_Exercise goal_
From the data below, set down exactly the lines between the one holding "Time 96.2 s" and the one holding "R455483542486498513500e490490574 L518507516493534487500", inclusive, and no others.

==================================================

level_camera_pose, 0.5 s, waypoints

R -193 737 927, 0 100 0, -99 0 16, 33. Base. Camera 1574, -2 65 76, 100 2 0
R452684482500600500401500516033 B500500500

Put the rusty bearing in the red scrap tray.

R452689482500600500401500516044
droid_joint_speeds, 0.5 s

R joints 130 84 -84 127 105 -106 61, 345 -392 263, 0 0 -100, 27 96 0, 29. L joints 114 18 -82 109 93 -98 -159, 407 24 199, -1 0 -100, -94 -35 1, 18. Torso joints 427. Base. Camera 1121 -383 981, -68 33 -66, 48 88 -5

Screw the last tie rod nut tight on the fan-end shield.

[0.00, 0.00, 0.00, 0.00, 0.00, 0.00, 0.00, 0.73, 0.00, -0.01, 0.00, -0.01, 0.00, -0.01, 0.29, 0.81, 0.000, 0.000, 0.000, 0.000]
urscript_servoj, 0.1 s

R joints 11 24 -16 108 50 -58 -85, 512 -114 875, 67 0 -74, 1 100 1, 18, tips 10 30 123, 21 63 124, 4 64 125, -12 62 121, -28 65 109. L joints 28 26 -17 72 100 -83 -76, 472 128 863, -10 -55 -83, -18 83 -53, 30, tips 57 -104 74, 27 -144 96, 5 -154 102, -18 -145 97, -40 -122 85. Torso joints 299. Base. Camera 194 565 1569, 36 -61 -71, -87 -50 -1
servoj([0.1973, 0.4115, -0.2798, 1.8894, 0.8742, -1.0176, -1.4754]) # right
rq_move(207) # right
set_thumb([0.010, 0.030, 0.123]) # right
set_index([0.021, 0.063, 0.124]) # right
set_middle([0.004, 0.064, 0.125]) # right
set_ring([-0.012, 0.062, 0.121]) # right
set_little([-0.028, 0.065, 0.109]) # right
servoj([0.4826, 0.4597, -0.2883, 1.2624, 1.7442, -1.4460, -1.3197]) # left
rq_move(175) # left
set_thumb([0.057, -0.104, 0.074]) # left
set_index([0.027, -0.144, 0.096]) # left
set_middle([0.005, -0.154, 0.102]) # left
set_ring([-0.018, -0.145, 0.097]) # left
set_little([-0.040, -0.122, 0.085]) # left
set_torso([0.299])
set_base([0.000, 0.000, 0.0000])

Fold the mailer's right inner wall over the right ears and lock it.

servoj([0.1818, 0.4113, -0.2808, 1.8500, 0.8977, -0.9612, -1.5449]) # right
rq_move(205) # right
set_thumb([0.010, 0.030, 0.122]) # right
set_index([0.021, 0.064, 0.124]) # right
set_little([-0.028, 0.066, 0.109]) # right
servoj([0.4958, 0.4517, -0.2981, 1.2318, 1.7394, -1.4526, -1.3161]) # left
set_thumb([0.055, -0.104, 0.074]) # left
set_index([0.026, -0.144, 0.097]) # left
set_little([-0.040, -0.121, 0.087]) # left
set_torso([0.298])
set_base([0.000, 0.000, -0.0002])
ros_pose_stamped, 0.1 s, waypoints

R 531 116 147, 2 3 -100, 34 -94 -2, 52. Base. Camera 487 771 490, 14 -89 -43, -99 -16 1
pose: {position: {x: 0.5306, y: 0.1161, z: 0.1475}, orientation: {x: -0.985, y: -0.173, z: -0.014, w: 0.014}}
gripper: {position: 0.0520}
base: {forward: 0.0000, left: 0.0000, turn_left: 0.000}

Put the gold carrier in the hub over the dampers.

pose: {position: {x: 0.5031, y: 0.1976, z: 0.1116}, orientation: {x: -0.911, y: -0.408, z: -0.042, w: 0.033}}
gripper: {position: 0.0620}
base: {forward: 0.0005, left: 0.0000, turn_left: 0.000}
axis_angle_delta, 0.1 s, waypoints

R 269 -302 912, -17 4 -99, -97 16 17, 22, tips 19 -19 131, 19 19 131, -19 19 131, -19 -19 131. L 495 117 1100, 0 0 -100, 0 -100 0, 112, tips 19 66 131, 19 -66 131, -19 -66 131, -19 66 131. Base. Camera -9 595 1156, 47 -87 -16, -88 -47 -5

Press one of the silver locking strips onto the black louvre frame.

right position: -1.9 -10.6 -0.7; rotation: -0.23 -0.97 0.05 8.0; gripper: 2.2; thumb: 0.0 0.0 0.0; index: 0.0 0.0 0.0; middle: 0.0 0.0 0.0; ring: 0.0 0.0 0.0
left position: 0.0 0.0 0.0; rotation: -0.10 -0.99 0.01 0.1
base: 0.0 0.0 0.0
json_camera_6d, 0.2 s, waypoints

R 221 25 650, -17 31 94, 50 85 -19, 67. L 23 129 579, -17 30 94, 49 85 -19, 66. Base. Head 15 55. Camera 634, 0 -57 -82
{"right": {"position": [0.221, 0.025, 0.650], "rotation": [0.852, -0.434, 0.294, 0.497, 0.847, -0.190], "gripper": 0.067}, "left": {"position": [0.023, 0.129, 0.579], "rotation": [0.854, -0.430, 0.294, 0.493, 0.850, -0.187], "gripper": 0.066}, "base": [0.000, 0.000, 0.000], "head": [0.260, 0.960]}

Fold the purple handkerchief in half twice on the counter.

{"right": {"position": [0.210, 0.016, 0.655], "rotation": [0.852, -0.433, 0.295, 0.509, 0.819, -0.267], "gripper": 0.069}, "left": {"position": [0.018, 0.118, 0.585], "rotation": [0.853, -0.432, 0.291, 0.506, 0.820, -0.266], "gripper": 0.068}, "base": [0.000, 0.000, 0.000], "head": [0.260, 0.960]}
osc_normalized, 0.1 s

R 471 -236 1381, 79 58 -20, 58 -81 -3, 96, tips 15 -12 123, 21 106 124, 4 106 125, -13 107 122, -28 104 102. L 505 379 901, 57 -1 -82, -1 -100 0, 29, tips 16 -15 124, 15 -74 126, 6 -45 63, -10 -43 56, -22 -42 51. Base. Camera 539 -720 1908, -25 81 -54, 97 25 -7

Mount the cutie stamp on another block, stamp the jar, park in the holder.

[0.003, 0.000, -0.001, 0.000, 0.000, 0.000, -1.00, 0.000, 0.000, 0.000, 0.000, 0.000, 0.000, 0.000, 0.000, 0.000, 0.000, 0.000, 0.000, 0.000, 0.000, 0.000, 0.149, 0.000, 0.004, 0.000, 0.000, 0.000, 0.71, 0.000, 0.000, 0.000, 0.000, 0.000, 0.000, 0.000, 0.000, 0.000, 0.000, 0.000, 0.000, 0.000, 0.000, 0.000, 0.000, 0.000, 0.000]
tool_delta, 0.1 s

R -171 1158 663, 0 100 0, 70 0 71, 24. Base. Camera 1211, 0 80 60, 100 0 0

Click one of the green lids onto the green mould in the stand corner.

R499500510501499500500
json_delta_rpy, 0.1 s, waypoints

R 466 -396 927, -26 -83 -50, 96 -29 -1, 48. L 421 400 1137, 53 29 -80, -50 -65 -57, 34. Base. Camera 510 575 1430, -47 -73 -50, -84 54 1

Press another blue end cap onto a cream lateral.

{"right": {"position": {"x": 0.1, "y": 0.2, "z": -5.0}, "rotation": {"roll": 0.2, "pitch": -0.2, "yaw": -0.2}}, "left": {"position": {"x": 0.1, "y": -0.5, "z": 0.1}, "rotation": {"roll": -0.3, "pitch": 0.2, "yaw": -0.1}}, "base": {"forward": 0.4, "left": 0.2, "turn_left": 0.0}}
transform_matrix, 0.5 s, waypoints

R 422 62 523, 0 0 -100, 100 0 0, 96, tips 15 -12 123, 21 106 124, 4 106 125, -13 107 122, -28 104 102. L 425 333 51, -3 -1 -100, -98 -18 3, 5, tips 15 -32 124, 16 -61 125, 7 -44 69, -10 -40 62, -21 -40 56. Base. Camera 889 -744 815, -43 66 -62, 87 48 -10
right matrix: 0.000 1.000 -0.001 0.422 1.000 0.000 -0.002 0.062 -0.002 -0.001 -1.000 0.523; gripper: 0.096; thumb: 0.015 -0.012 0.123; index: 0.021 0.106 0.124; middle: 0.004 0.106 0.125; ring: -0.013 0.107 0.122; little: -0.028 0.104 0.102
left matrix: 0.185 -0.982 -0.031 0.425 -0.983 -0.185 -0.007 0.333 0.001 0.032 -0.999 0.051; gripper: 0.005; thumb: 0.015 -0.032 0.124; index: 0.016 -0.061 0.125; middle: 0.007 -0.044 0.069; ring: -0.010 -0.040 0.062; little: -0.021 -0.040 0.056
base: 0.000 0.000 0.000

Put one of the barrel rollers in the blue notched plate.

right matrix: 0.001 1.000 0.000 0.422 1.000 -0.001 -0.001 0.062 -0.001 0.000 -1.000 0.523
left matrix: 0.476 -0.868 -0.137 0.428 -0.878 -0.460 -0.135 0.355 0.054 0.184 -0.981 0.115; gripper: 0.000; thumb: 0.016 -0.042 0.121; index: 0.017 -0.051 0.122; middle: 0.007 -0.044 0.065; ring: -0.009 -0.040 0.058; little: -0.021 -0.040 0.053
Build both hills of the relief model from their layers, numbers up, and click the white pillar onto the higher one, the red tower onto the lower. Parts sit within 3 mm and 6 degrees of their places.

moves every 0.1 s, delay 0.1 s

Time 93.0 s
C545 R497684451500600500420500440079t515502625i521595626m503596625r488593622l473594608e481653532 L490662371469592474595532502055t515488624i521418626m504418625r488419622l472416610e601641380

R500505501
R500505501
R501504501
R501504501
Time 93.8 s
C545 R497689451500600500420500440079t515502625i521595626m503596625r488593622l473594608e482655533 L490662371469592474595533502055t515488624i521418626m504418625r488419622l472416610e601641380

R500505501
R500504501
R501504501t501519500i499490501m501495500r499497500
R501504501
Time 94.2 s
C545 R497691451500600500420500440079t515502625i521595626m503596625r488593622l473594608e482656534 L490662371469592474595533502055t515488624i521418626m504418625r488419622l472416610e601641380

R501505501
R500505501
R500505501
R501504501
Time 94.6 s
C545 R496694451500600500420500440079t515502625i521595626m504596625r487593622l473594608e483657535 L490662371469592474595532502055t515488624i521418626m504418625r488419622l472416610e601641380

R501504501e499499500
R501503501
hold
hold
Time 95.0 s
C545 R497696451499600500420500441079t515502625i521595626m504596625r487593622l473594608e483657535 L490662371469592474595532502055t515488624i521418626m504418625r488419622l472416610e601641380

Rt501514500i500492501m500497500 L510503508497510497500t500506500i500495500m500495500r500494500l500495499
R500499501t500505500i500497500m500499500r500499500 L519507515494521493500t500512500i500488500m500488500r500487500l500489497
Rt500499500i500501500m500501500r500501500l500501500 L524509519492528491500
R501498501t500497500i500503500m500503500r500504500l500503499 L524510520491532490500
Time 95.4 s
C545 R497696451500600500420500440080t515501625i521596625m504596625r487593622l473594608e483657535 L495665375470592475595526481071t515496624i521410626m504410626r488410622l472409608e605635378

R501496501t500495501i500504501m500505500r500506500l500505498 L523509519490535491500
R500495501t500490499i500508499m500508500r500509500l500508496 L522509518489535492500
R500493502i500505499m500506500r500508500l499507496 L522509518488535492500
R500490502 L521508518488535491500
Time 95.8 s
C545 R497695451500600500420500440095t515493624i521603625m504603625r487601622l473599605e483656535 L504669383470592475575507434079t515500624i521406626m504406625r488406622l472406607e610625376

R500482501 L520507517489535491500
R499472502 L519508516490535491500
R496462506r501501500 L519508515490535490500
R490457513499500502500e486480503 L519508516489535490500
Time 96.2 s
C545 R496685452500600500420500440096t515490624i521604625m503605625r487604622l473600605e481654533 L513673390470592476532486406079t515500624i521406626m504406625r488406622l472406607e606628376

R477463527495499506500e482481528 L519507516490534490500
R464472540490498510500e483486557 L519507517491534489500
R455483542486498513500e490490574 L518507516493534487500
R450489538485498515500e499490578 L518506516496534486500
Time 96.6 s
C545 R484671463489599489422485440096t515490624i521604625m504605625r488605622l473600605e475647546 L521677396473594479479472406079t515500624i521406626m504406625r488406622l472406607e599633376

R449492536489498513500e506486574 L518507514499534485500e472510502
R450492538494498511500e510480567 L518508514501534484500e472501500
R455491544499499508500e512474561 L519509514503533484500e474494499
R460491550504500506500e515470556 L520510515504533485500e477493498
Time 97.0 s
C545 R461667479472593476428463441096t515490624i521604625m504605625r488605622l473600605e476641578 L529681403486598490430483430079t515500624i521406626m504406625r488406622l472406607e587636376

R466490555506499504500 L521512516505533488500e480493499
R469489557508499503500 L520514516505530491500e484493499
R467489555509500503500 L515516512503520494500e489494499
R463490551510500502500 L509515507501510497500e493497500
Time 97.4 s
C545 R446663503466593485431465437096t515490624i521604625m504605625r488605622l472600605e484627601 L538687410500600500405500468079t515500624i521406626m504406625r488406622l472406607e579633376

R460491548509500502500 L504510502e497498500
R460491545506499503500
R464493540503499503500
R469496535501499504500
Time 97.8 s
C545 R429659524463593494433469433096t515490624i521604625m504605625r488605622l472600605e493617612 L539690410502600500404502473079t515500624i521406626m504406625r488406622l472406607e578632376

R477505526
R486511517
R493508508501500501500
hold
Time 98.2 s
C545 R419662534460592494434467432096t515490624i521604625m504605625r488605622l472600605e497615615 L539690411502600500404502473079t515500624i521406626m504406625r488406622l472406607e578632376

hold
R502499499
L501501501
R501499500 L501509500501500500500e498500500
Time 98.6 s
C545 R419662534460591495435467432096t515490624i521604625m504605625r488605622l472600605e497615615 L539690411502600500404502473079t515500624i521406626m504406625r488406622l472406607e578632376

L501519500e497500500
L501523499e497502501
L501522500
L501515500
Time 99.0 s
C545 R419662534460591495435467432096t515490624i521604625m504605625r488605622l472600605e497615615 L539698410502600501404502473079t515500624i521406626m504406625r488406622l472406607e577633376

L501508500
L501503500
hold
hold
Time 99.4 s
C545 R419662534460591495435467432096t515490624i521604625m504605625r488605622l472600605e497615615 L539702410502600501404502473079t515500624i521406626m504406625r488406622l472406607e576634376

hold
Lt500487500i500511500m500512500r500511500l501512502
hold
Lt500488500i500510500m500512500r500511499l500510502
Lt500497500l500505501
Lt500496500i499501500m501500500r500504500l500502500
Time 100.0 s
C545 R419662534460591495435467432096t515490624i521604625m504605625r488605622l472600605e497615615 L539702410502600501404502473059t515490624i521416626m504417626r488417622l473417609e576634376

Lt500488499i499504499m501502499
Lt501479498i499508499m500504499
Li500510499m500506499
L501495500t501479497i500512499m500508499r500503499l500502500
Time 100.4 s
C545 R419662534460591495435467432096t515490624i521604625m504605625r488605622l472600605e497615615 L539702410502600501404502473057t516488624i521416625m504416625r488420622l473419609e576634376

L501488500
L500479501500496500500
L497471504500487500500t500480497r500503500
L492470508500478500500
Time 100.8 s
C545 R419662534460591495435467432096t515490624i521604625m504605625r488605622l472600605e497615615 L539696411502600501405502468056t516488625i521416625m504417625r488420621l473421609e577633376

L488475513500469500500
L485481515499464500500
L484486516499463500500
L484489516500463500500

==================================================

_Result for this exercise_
Time 96.2 s
C545 R496685452500600500420500440096t515490624i521604625m503605625r487604622l473600605e481654533 L513673390470592476532486406079t515500624i521406626m504406625r488406622l472406607e606628376

R477463527495499506500e482481528 L519507516490534490500
R464472540490498510500e483486557 L519507517491534489500
R455483542486498513500e490490574 L518507516493534487500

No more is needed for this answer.